Replies to post #44286 on Biotech Values

[imnot6]

"The toxicity profile seen with panitumumab was similar to that seen with Erbitux, [the FDA's] Hughes said...


...., noting that "the apparent lower incidence of infusion-related reactions may relate to how data were collected in the two applications."

Ouch!

(no pun intended)

[caravon]

FDA approval process is terribly flawed

<<"The applicant has not provided sufficient data to evaluate the efficacy of panitumumab therapy," Division of Biologic Products Team Leader Kaushik Shastri wrote in a Sept. 26, 2006 memo, noting that Amgen did demonstrate improvement in PFS. Despite the modest effect size, FDA reviewers rationalized that for this patient population, there are no other treatment options, and the benefit-risk assessment is favorable under accelerated approval guidelines.>>
There is another treatment option. It is Erbitux being already approved by the same FDA group.



<<In his statistical review of overall survival, Lead Mathematical Statistician Mark Rothman disagreed with this analysis and the usefulness of using PFS as a predictor of overall survival . "Among the 232 patients on the BSC arm, 175 received panitumumab after investigator ascertainment of disease progression," he said. "For the patients in the study, overall survival was practically equal between the two arms. So not giving the patients on the BSC arm any anti-cancer therapy until they had an investigator ascertainment of disease progression or died, and then giving 175 of the survivors panitumumab led to the same overall survival as giving panitumumab upfront to the patients on the panitumumab arm.

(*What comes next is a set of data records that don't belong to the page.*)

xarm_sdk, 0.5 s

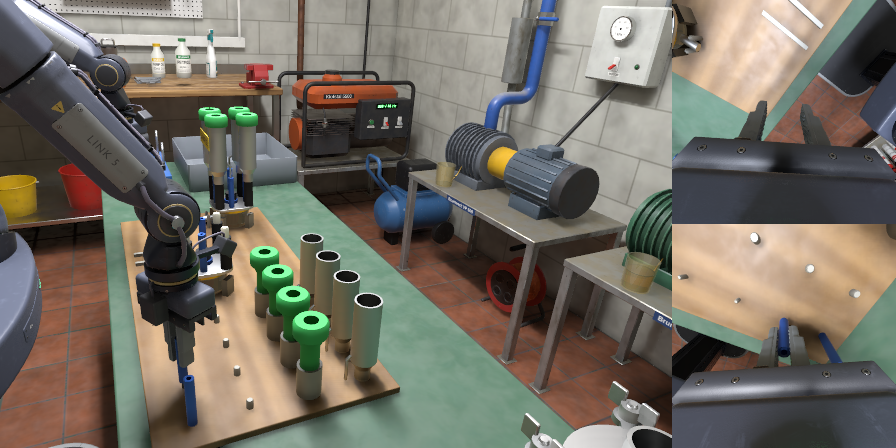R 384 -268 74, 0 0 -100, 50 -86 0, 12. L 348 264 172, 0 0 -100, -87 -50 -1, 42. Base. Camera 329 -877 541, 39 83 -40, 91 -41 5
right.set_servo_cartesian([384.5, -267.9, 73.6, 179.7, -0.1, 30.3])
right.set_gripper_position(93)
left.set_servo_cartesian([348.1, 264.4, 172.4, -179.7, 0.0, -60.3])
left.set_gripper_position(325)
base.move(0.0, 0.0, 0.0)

This does not say much for the meaningfulness of a PFS event in its relationship with overall survival."

It is obviously clear that, in their (FDA) desire to approve panitumumab, FDA leadership decided to disregard and ignore the statistical science embedded in the foundation of the approval process.

[gofishmarko]

On Vectibix , PCYC , DNDN and the FDA

The FDA deserves be on the hot seat right now as other companies ask for a second look at their data , since the lack of logic ( and integrity ? ) in the accelerated approval process is now too obvious to ignore.

This is what they said about Vectibix :

"Although the pivotal trial failed to show evidence of an impact on overall survival, FDA Division of Biologic Oncology Products Director Patricia Keegan noted in her recommendation to approve the biologic that "improvements in [progression-free survival] are generally accompanied by improvement in overall survival."

"Generally" , AKA : "sometimes". Not this time , though , in the case of Vectibix.

The purpose of Accelerated Approval is to get drugs on the market that are very likely to improve survival based on "surrogate data" , with the understanding that they will get full approval only if they subsequently demonstrate the survival benefit.

Now , suppose you had a bunch of NDAs or BLAs to review , with data packages similar to either :

1) The Vectibix data , on PFS.

or

2) The DNDN data , on actual survival.


Which group would have a better chance of eventually demonstrating improved survival ? I'd bet my money on the group "2" drugs , and I'd call the person crazy that said ONLY the group "1" drugs are eligible for Accelerated Approval , the situation that now pertains at the FDA.

Yeah , I hope there's some sweaty brows at the FDA right now as they try to decide what to do with DNDN. Maybe they'll decide that the best decision will be the one that makes the most sense.

In other words , time to start doing things differently.